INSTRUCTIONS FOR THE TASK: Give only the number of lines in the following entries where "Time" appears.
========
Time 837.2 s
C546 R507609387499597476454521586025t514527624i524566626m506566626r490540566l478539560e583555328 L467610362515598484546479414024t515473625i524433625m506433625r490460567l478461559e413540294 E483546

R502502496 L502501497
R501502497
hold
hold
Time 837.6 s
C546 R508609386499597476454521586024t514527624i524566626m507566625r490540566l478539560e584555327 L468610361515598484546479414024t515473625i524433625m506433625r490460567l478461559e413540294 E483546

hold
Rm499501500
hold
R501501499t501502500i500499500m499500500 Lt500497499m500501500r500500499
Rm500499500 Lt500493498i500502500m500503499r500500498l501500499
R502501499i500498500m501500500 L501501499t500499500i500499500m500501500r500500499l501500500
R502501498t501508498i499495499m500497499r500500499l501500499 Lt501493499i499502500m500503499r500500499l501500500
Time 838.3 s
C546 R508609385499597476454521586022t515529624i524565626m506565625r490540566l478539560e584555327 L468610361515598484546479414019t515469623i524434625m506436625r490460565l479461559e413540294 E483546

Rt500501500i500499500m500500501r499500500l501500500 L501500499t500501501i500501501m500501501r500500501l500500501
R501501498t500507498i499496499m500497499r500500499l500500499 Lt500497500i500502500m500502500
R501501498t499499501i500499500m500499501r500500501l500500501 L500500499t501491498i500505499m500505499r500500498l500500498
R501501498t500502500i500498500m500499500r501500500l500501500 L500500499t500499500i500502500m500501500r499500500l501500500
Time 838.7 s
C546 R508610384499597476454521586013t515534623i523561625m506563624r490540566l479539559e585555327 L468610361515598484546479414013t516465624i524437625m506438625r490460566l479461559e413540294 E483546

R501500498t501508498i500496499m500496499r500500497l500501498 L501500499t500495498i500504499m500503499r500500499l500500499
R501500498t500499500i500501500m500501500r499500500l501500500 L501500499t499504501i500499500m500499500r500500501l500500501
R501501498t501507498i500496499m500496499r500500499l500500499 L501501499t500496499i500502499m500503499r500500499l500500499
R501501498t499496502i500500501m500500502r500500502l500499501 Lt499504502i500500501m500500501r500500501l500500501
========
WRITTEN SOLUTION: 4